Intervention de Anne-Yvonne Le Dain

Séance en hémicycle du 16 mars 2015 à 21h45
Biodiversité — Après l'article 4

Photo issue du site de l'Assemblée nationale ou de WikipediaAnne-Yvonne Le Dain :

Madame la ministre, madame la rapporteure, c’est une question essentielle qui est soulevée ici. S’agissant des nouvelles technologies permises par la génomique, on se trouve face à deux modèles. La tradition française s’articule en particulier autour des semences, notamment des semences phanérogames et, plus généralement, celles appartenant aux grandes espèces actuelles. On part là d’un objet entier – la semence –, donc de l’ensemble du patrimoine génétique. À côté de cela, il y a tout ce que l’on fait au moyen d’éléments plus simples, de nature microbiologique, tels les levures, qui conduisent à des procédés de génie génétique extrêmement sophistiqués. On ne peut pas introduire dans le même texte des dispositions qui concerneraient ces deux modèles. En effet, entre les levures et le blé, il y a un océan biologique. Toutefois, je remercie Mme la rapporteure d’avoir introduit ce débat ; au moins, il est sur la table.

En France, il existe, s’agissant des grandes espèces, ce que l’on appelle le « catalogue », qui certifie les semences proposées à la vente, de manière à garantir à l’agriculteur qui va les acheter – et qui peut, pour partie, les reproduire sur son champ – qu’il s’agit de quelque chose de solide, de certifié, de sécurisé, dont on sait ce qu’il produira. En ce qui concerne le brevet, il y a une tendance actuelle, au niveau européen, menée par l’Office européen des brevets, à breveter les gènes natifs pour toutes les catégories de vivant. Cela pose un problème car cela ouvre les portes, sur le plan économique, à des systèmes multinationaux, voire planétaires, alors que la tradition française et européenne consiste à adapter les semences et tout le matériel biologique – qui débouchera, in fine, sur les produits de notre alimentation – à des situations particulières en termes de sols, de climats, de traditions et de goûts alimentaires. C’est vrai aussi pour l’ensemble du monde.

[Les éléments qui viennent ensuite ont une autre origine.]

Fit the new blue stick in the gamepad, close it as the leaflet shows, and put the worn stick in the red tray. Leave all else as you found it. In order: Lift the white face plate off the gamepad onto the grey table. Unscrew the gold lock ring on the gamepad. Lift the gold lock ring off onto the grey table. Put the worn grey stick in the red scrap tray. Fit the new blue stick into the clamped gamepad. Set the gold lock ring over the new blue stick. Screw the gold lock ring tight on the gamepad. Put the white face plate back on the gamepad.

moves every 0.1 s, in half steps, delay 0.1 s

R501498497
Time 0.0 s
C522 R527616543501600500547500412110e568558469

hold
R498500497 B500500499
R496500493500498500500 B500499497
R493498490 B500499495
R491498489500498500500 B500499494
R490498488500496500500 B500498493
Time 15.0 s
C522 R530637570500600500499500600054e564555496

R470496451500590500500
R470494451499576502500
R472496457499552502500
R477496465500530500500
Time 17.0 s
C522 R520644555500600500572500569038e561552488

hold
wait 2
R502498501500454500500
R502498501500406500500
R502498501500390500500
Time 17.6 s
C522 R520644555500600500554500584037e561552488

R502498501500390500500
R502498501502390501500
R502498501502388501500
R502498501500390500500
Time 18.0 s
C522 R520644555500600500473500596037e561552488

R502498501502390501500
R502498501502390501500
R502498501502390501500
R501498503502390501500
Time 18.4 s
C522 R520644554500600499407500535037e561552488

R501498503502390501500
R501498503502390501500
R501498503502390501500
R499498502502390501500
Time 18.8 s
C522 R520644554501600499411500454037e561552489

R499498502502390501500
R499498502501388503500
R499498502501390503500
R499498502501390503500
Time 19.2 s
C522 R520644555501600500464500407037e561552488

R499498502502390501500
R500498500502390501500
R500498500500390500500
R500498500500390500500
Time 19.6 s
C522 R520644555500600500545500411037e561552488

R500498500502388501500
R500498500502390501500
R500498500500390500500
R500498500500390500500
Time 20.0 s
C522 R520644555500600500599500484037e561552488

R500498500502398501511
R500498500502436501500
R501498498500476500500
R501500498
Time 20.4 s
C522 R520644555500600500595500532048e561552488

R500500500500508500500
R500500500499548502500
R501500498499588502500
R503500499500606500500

Il s’agit d’un sujet délicat – on y reviendra à propos des articles 9 et 18. La question posée est tout à fait pertinente, car elle nous interroge sur la situation de la France en Europe, et sur celle de l’Europe dans le monde. Devons-nous abolir nos traditions ? En matière de brevets, de gènes et de séquences, devons-nous basculer d’un modèle à l’autre et passer d’un système collectif, partenarial, de propriété du vivant, à un système individuel ? L’objet entier, la séquence génétique : voilà un sujet de société.